組み立てるストランド固有の RNA-seq ライブラリがあります (イルミナ)。トップハット/カフスボタンを使いたいです。TopHat のマニュアルには、次のように書かれています。
「--library-type TopHat はリードをストランド固有として扱います。すべてのリード アラインメントには XS 属性タグがあります。正しい RNA-seq プロトコルを選択するには、以下のライブラリ タイプ オプションを指定することを検討してください。」
TopHat はストランド固有のプロトコルのみをサポートするということですか? オプション「--library-type fr-unstranded」を使用して実行していますが、それはストランド固有の方法で実行されるということですか? ググって開発者に聞いてみましたが、答えがありませんでした...
私はいくつかの結果を得ました:
ここで、コンティグは 2 つのグループの読み取りによって組み立てられます。

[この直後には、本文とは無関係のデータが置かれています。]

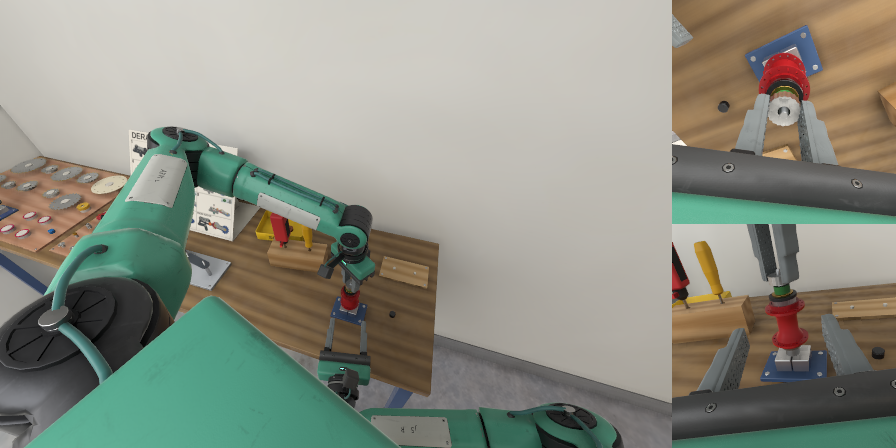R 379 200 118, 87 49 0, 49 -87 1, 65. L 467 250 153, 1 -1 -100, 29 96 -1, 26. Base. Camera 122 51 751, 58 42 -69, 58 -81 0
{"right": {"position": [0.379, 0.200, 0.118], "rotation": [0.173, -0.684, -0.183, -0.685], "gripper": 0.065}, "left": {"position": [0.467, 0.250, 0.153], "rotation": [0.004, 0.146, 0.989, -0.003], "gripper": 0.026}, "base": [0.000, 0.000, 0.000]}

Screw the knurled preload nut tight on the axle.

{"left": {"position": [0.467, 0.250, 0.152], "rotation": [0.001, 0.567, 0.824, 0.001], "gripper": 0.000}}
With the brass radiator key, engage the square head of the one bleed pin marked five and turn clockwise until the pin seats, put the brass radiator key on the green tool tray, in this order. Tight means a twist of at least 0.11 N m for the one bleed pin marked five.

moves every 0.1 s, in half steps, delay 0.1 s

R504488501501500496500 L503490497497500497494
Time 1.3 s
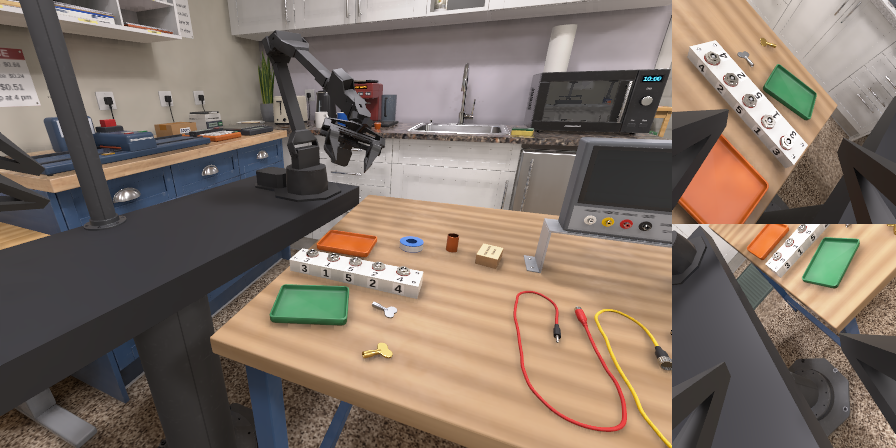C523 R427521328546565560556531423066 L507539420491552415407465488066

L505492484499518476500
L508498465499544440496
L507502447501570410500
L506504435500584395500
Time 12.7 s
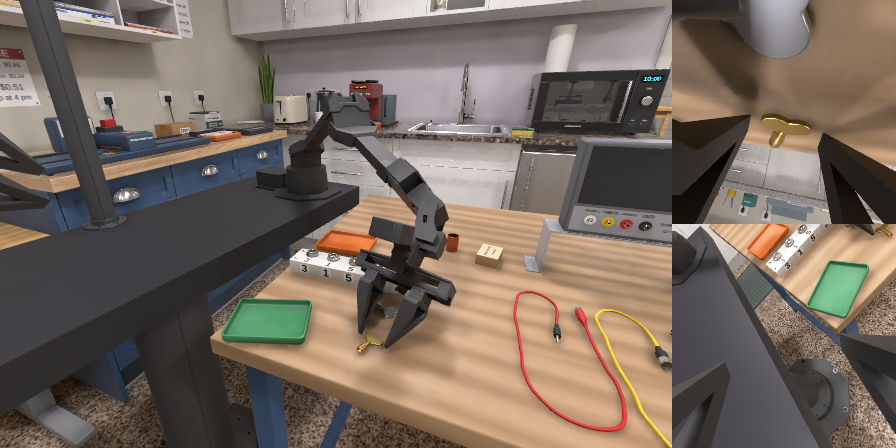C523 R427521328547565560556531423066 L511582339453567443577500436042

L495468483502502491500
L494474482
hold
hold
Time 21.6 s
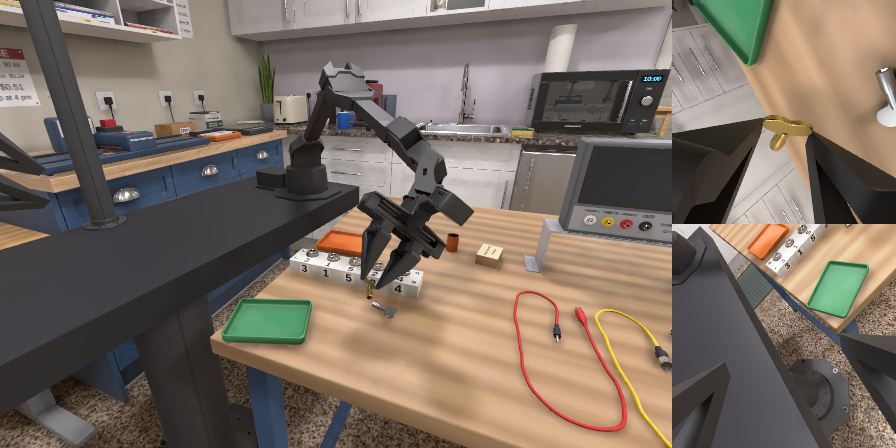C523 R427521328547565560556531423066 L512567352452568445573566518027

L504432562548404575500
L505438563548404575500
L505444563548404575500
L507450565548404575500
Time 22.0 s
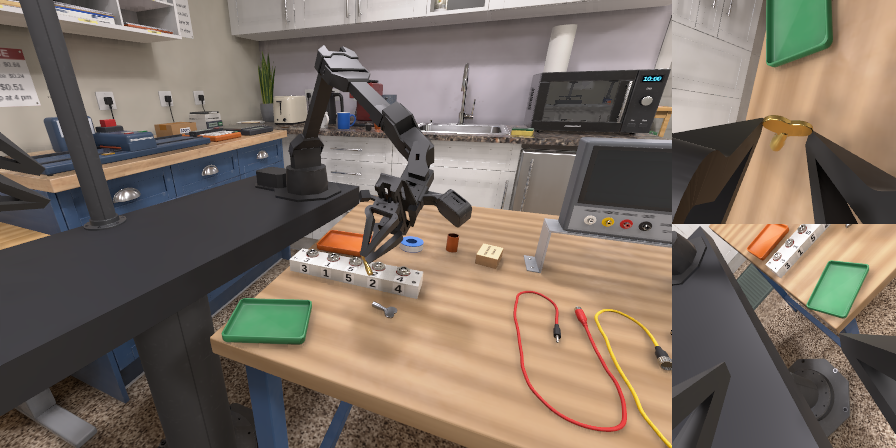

左側はリバース リードで、右側はフォワード リードです。(視覚化のために、私は右のメイトを逆補しています)
しかし、一部のコンティグは、純粋に逆方向または順方向の読み取りから組み立てられます。鎖特異的である場合、1 つの遺伝子が同じ方向に読み取りを生成する必要があります。上の画像のような結果を報告するべきではありませんよね?それとも、1 つの遺伝子が断片化されてから独立して配列決定される可能性があるため、たまたま左側の部分がリバース リードを生成し、右側の部分がフォワード リードを生成する可能性はありますか? 私の理解では、鎖の特異性は 3'/5' ライゲーションによって保たれているので、遺伝子単位であるはずです。
ここで何が問題なのですか?または、「ストランド固有」の概念を間違って理解しましたか? どんな助けでも大歓迎です。